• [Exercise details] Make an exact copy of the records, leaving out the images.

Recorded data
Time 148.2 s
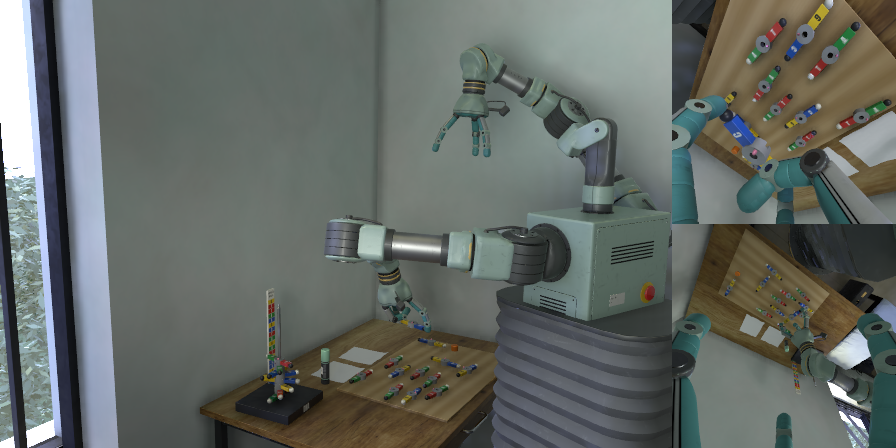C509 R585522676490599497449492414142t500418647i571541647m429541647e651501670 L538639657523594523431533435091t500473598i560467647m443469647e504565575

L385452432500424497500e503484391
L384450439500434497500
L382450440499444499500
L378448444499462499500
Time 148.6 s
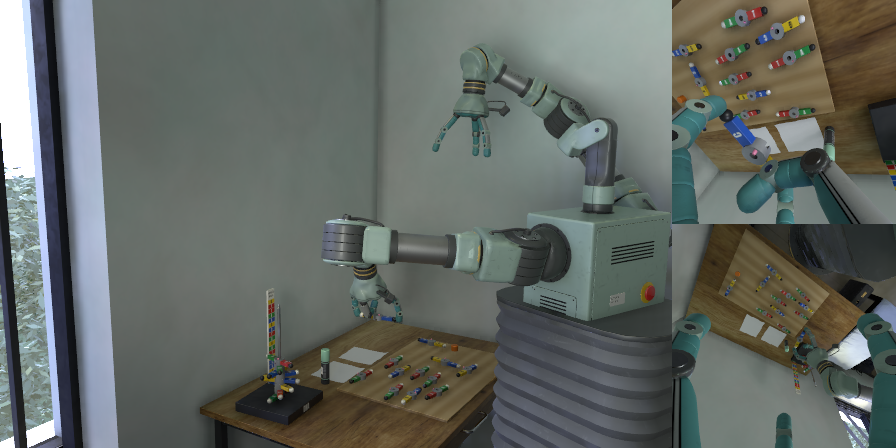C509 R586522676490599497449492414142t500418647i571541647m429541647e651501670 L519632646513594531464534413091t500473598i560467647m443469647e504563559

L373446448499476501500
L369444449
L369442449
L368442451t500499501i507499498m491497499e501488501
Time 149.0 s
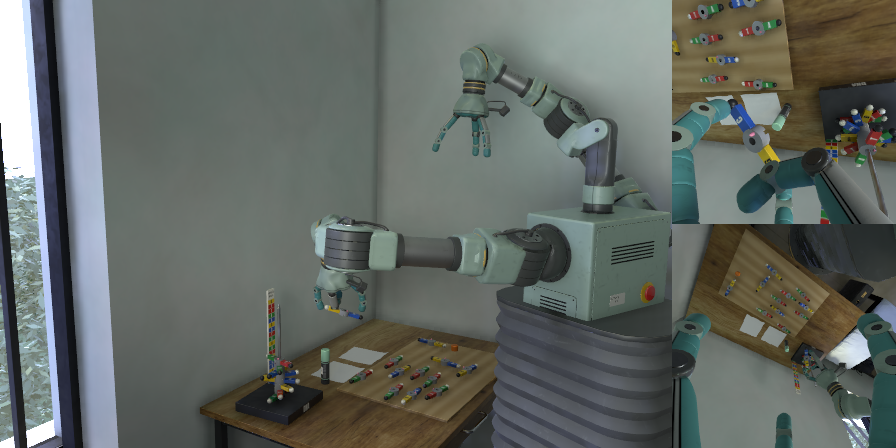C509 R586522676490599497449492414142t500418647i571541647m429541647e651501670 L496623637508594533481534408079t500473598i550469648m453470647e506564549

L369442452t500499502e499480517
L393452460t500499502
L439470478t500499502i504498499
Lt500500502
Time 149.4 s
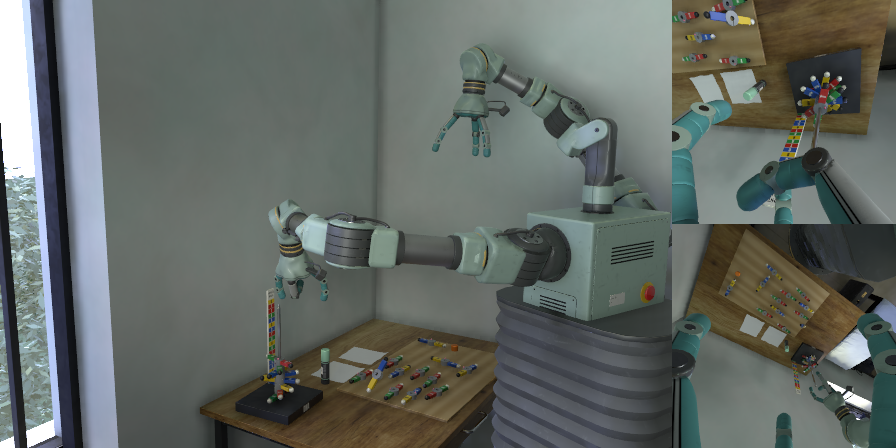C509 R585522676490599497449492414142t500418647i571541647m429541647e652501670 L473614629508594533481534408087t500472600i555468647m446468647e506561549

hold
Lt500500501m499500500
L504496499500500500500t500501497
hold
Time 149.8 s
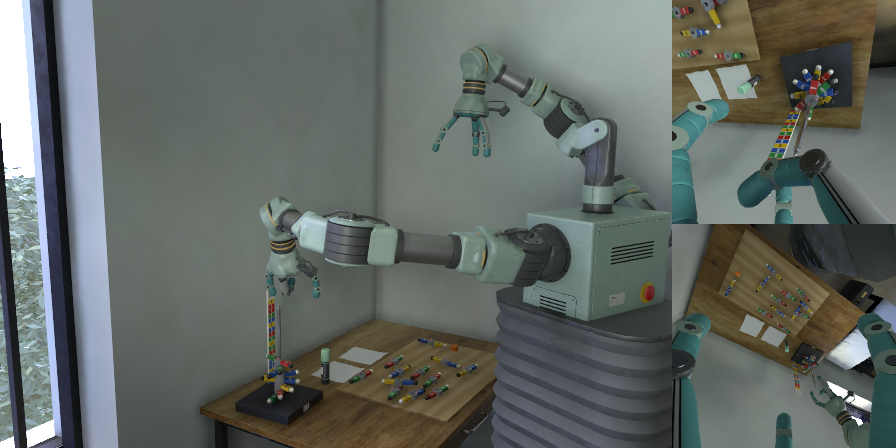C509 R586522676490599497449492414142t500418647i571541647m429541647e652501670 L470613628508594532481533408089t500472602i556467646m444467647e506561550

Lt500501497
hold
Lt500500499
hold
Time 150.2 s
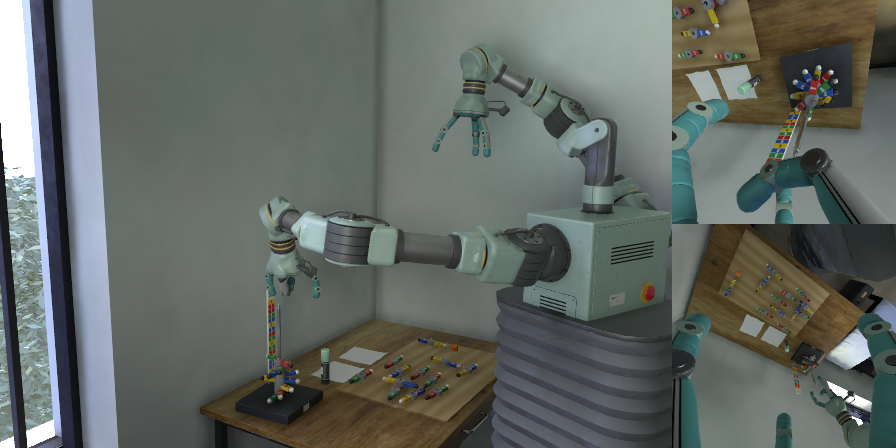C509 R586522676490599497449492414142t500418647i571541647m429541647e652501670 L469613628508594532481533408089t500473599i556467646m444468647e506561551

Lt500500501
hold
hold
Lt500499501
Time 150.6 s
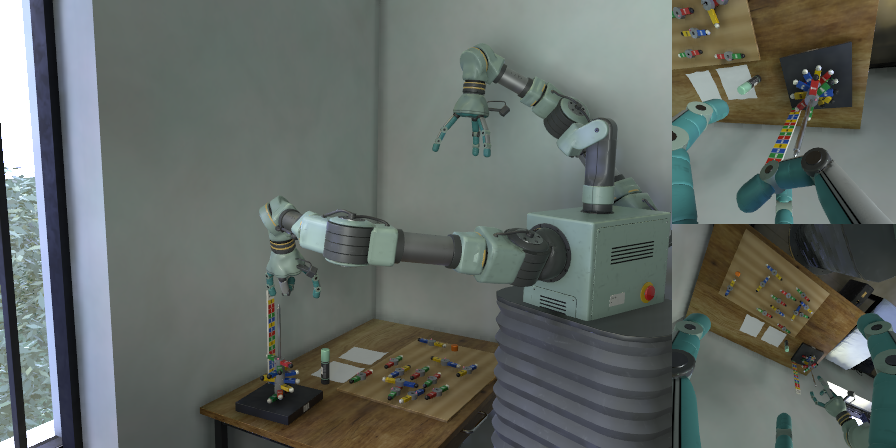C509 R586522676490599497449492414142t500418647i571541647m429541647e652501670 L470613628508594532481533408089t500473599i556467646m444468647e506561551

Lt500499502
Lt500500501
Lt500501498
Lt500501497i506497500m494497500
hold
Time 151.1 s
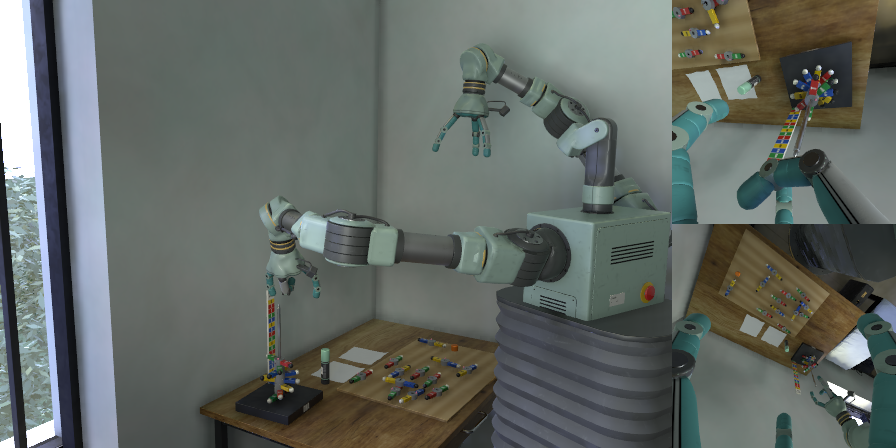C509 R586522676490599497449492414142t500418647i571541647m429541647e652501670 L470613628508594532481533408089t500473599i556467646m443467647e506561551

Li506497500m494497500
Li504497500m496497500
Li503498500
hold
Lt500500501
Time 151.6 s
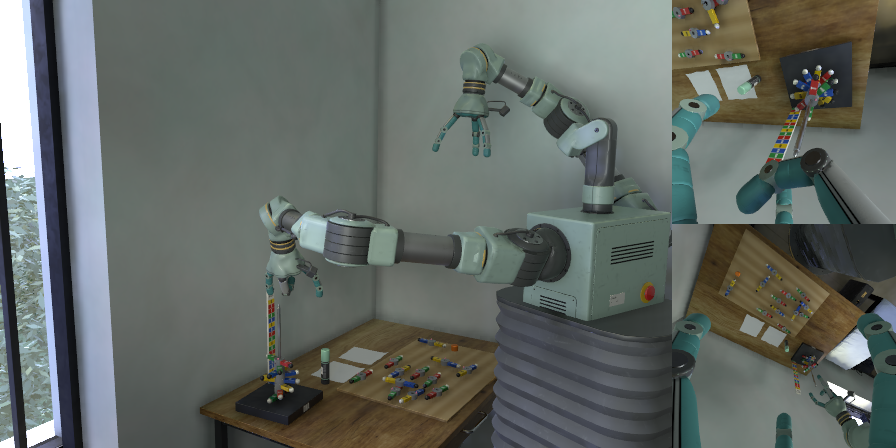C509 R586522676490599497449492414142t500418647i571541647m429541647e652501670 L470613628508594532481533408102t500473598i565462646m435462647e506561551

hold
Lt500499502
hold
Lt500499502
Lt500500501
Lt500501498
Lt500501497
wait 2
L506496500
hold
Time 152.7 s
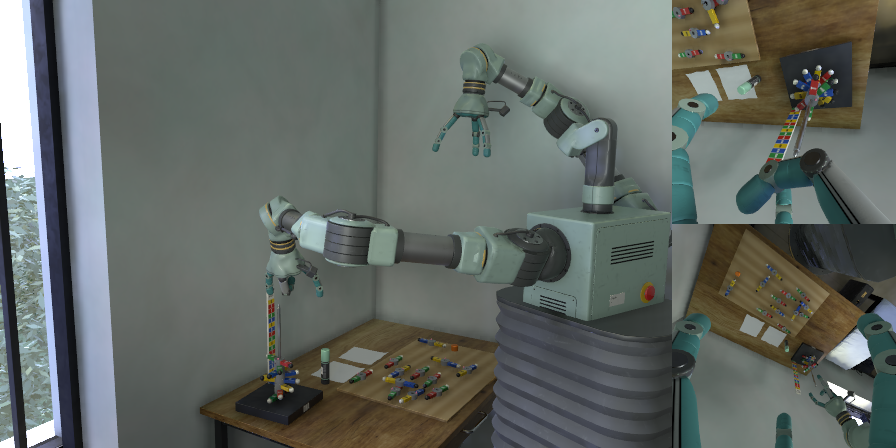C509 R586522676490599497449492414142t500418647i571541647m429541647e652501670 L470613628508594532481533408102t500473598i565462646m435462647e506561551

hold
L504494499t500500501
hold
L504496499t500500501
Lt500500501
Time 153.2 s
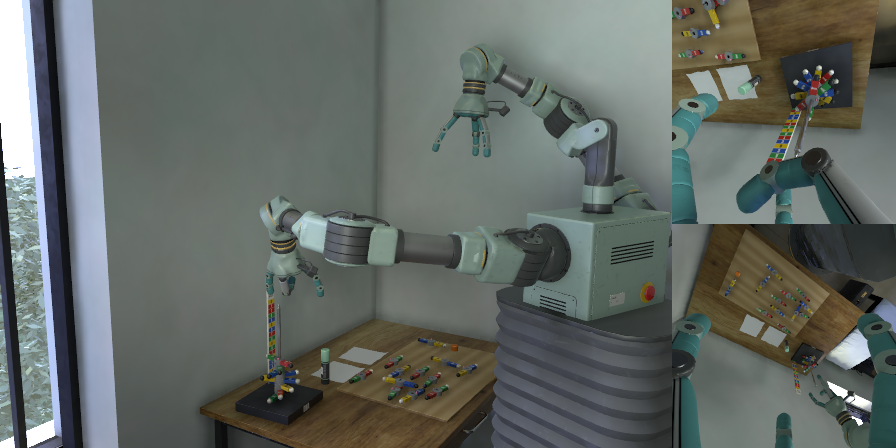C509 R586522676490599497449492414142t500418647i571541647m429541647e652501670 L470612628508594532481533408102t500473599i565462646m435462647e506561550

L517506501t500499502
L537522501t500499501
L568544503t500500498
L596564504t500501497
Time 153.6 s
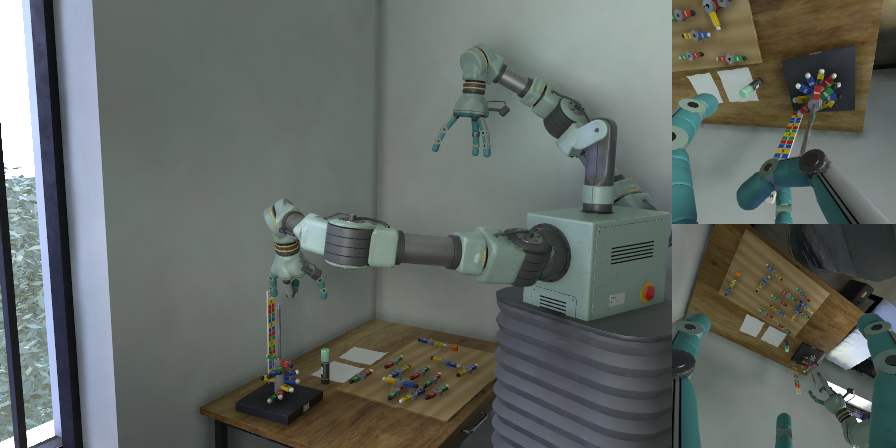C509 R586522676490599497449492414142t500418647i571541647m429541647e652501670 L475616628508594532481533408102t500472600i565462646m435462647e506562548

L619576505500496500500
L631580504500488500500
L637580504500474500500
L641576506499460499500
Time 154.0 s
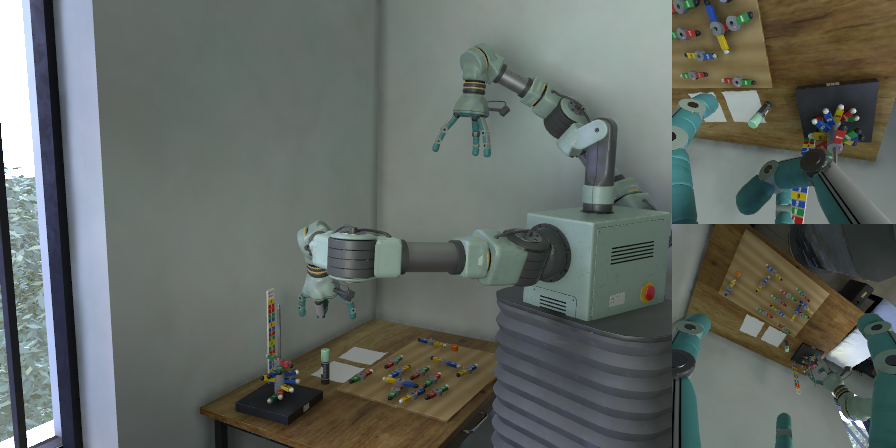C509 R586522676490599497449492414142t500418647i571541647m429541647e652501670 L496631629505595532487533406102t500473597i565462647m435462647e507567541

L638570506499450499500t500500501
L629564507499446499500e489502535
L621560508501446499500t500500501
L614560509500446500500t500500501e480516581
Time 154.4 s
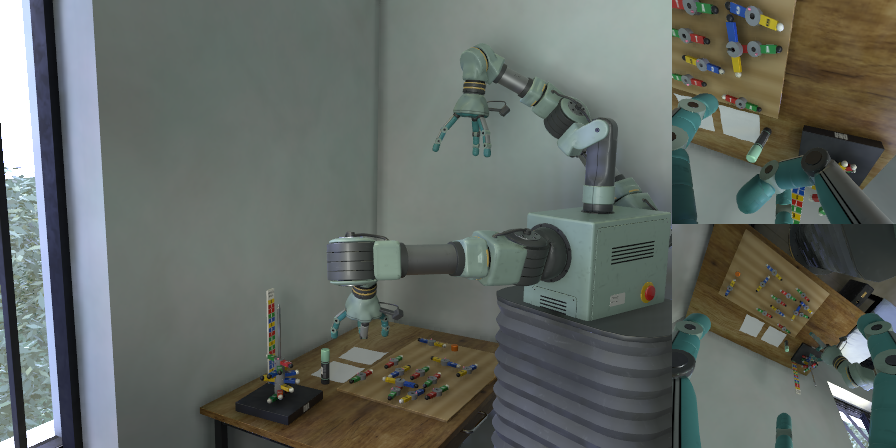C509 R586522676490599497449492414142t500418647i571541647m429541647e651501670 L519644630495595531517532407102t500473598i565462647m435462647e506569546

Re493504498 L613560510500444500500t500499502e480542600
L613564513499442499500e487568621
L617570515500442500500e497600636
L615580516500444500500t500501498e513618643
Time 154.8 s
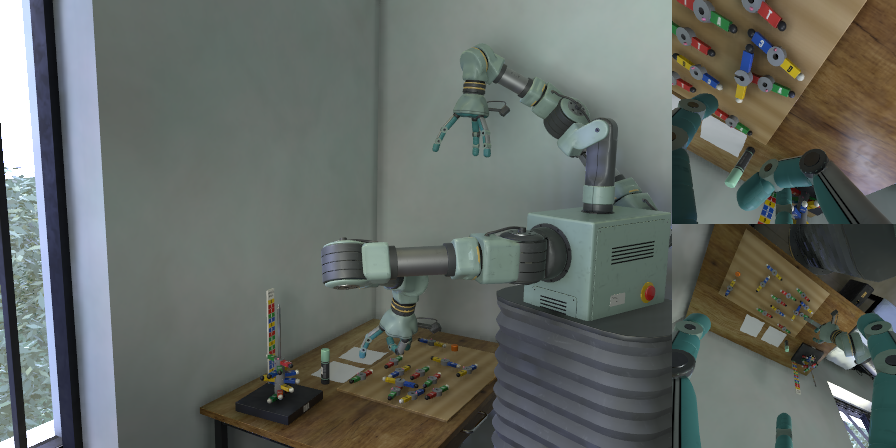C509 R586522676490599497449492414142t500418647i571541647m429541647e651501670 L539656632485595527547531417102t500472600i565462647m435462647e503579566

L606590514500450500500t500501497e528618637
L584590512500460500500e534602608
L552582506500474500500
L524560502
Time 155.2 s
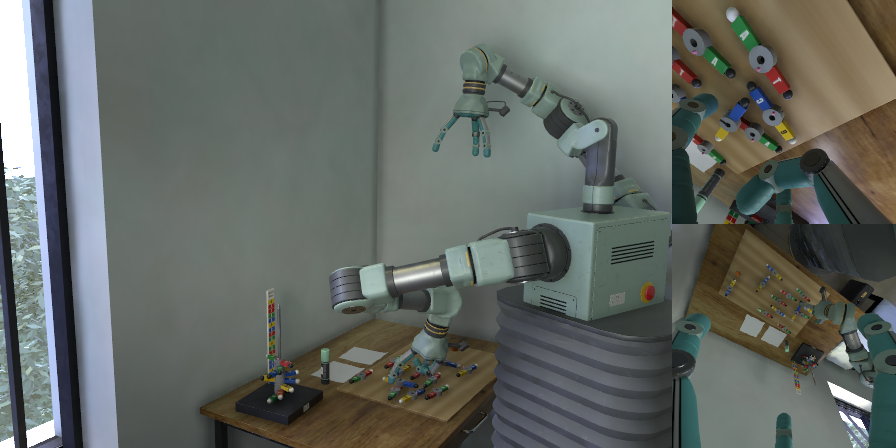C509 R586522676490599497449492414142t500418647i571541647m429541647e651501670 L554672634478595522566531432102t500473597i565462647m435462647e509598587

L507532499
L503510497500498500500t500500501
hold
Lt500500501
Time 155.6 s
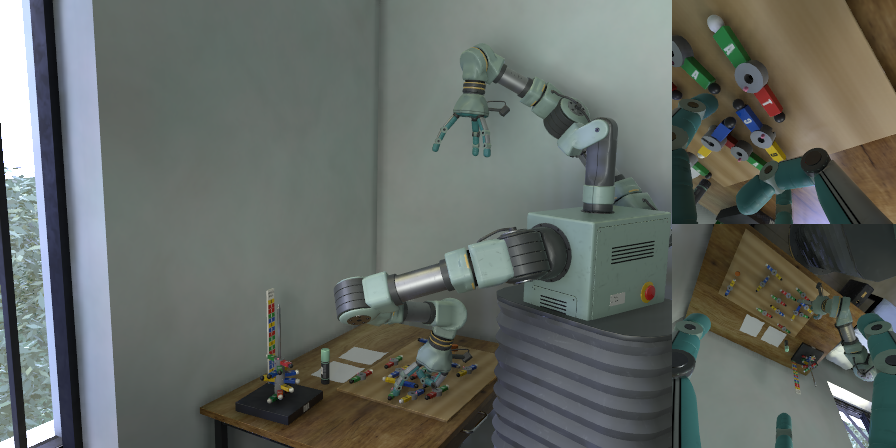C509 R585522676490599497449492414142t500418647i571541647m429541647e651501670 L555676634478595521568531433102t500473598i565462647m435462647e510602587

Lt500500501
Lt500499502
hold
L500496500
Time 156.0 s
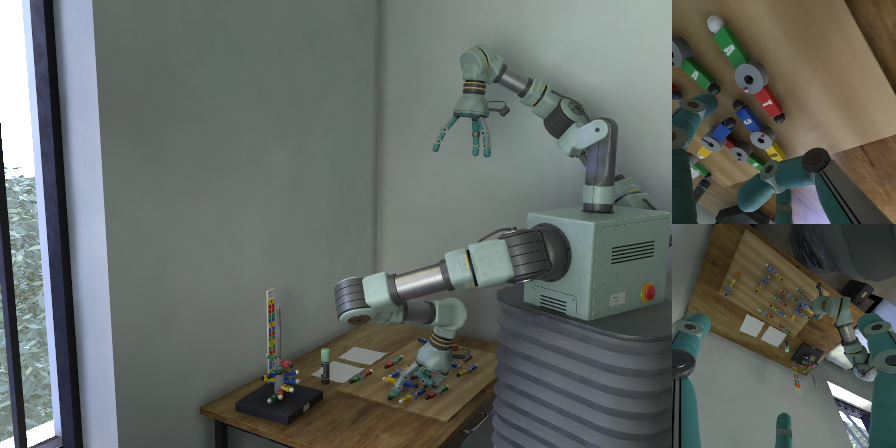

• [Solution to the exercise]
Time 148.2 s
C509 R585522676490599497449492414142t500418647i571541647m429541647e651501670 L538639657523594523431533435091t500473598i560467647m443469647e504565575

L385452432500424497500e503484391
L384450439500434497500
L382450440499444499500
L378448444499462499500
Time 148.6 s
C509 R586522676490599497449492414142t500418647i571541647m429541647e651501670 L519632646513594531464534413091t500473598i560467647m443469647e504563559

L373446448499476501500
L369444449
L369442449
L368442451t500499501i507499498m491497499e501488501
Time 149.0 s
C509 R586522676490599497449492414142t500418647i571541647m429541647e651501670 L496623637508594533481534408079t500473598i550469648m453470647e506564549

L369442452t500499502e499480517
L393452460t500499502
L439470478t500499502i504498499
Lt500500502
Time 149.4 s
C509 R585522676490599497449492414142t500418647i571541647m429541647e652501670 L473614629508594533481534408087t500472600i555468647m446468647e506561549

hold
Lt500500501m499500500
L504496499500500500500t500501497
hold
Time 149.8 s
C509 R586522676490599497449492414142t500418647i571541647m429541647e652501670 L470613628508594532481533408089t500472602i556467646m444467647e506561550

Lt500501497
hold
Lt500500499
hold
Time 150.2 s
C509 R586522676490599497449492414142t500418647i571541647m429541647e652501670 L469613628508594532481533408089t500473599i556467646m444468647e506561551

Lt500500501
hold
hold
Lt500499501
Time 150.6 s
C509 R586522676490599497449492414142t500418647i571541647m429541647e652501670 L470613628508594532481533408089t500473599i556467646m444468647e506561551

Lt500499502
Lt500500501
Lt500501498
Lt500501497i506497500m494497500
hold
Time 151.1 s
C509 R586522676490599497449492414142t500418647i571541647m429541647e652501670 L470613628508594532481533408089t500473599i556467646m443467647e506561551

Li506497500m494497500
Li504497500m496497500
Li503498500
hold
Lt500500501
Time 151.6 s
C509 R586522676490599497449492414142t500418647i571541647m429541647e652501670 L470613628508594532481533408102t500473598i565462646m435462647e506561551

hold
Lt500499502
hold
Lt500499502
Lt500500501
Lt500501498
Lt500501497
wait 2
L506496500
hold
Time 152.7 s
C509 R586522676490599497449492414142t500418647i571541647m429541647e652501670 L470613628508594532481533408102t500473598i565462646m435462647e506561551

hold
L504494499t500500501
hold
L504496499t500500501
Lt500500501
Time 153.2 s
C509 R586522676490599497449492414142t500418647i571541647m429541647e652501670 L470612628508594532481533408102t500473599i565462646m435462647e506561550

L517506501t500499502
L537522501t500499501
L568544503t500500498
L596564504t500501497
Time 153.6 s
C509 R586522676490599497449492414142t500418647i571541647m429541647e652501670 L475616628508594532481533408102t500472600i565462646m435462647e506562548

L619576505500496500500
L631580504500488500500
L637580504500474500500
L641576506499460499500
Time 154.0 s
C509 R586522676490599497449492414142t500418647i571541647m429541647e652501670 L496631629505595532487533406102t500473597i565462647m435462647e507567541

L638570506499450499500t500500501
L629564507499446499500e489502535
L621560508501446499500t500500501
L614560509500446500500t500500501e480516581
Time 154.4 s
C509 R586522676490599497449492414142t500418647i571541647m429541647e651501670 L519644630495595531517532407102t500473598i565462647m435462647e506569546

Re493504498 L613560510500444500500t500499502e480542600
L613564513499442499500e487568621
L617570515500442500500e497600636
L615580516500444500500t500501498e513618643
Time 154.8 s
C509 R586522676490599497449492414142t500418647i571541647m429541647e651501670 L539656632485595527547531417102t500472600i565462647m435462647e503579566

L606590514500450500500t500501497e528618637
L584590512500460500500e534602608
L552582506500474500500
L524560502
Time 155.2 s
C509 R586522676490599497449492414142t500418647i571541647m429541647e651501670 L554672634478595522566531432102t500473597i565462647m435462647e509598587

L507532499
L503510497500498500500t500500501
hold
Lt500500501
Time 155.6 s
C509 R585522676490599497449492414142t500418647i571541647m429541647e651501670 L555676634478595521568531433102t500473598i565462647m435462647e510602587

Lt500500501
Lt500499502
hold
L500496500
Time 156.0 s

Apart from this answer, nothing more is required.